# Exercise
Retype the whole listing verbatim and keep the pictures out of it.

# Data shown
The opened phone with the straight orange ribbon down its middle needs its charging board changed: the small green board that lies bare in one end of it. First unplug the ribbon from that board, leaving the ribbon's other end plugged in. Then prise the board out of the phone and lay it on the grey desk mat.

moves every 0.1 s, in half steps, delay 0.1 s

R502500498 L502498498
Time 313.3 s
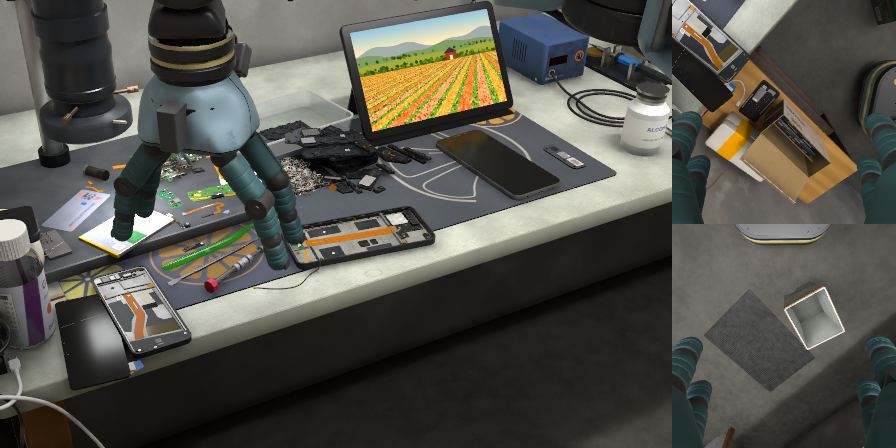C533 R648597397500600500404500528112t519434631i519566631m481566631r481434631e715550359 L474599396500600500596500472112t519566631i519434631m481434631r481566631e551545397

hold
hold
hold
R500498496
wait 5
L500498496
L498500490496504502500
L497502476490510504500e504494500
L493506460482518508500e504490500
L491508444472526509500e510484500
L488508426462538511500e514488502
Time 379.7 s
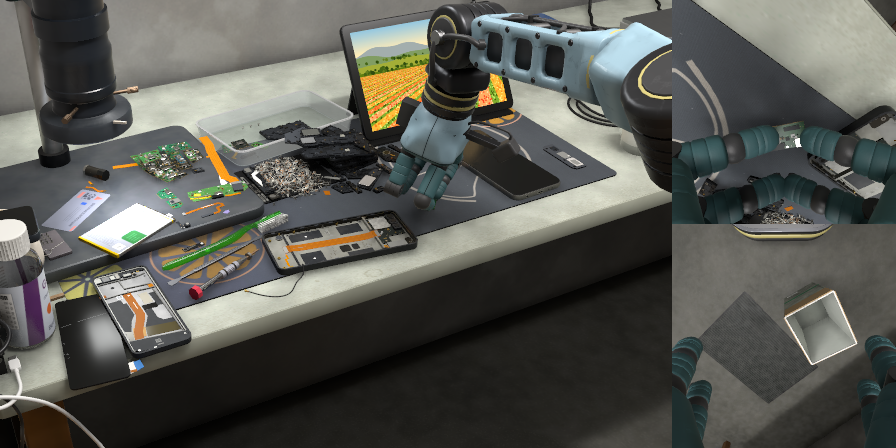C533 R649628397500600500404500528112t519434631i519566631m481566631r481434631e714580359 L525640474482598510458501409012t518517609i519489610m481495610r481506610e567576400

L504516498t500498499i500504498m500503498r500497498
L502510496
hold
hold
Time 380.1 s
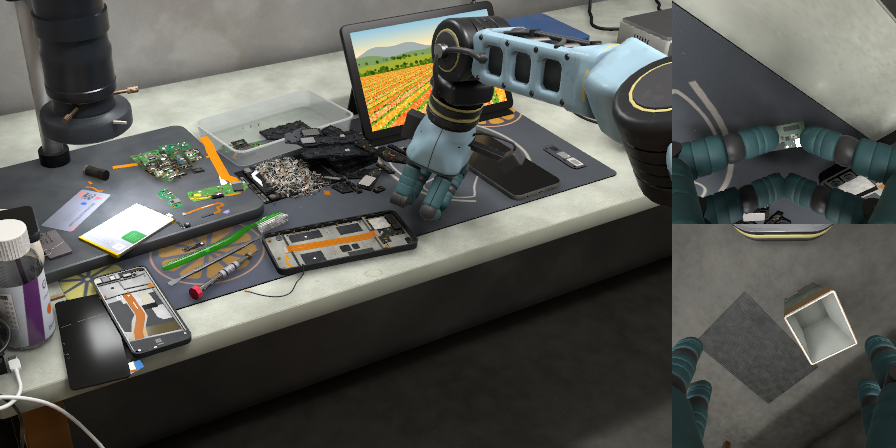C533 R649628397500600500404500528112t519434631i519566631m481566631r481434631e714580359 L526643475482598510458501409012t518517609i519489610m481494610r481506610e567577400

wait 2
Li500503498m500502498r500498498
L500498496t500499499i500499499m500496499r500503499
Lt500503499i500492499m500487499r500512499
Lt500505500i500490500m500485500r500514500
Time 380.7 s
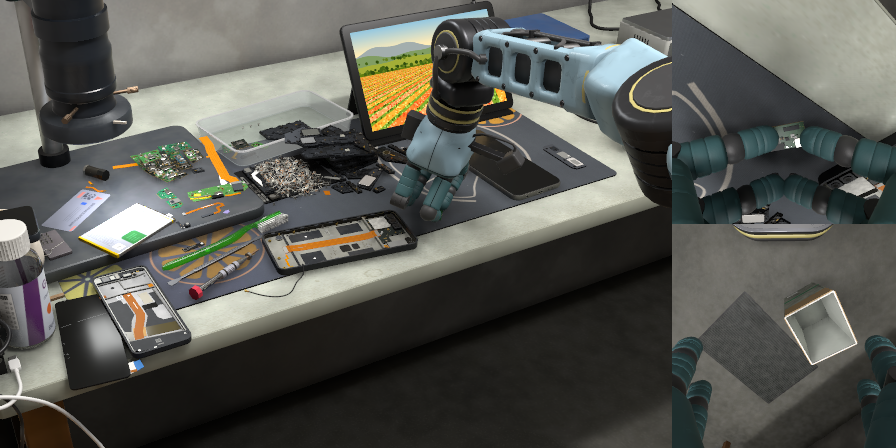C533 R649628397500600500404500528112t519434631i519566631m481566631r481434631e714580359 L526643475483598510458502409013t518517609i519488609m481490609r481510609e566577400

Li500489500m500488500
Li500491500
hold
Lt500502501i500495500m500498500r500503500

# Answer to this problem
The opened phone with the straight orange ribbon down its middle needs its charging board changed: the small green board that lies bare in one end of it. First unplug the ribbon from that board, leaving the ribbon's other end plugged in. Then prise the board out of the phone and lay it on the grey desk mat.

moves every 0.1 s, in half steps, delay 0.1 s

R502500498 L502498498
Time 313.3 s
C533 R648597397500600500404500528112t519434631i519566631m481566631r481434631e715550359 L474599396500600500596500472112t519566631i519434631m481434631r481566631e551545397

hold
hold
hold
R500498496
wait 5
L500498496
L498500490496504502500
L497502476490510504500e504494500
L493506460482518508500e504490500
L491508444472526509500e510484500
L488508426462538511500e514488502
Time 379.7 s
C533 R649628397500600500404500528112t519434631i519566631m481566631r481434631e714580359 L525640474482598510458501409012t518517609i519489610m481495610r481506610e567576400

L504516498t500498499i500504498m500503498r500497498
L502510496
hold
hold
Time 380.1 s
C533 R649628397500600500404500528112t519434631i519566631m481566631r481434631e714580359 L526643475482598510458501409012t518517609i519489610m481494610r481506610e567577400

wait 2
Li500503498m500502498r500498498
L500498496t500499499i500499499m500496499r500503499
Lt500503499i500492499m500487499r500512499
Lt500505500i500490500m500485500r500514500
Time 380.7 s
C533 R649628397500600500404500528112t519434631i519566631m481566631r481434631e714580359 L526643475483598510458502409013t518517609i519488609m481490609r481510609e566577400

Li500489500m500488500
Li500491500
hold
Lt500502501i500495500m500498500r500503500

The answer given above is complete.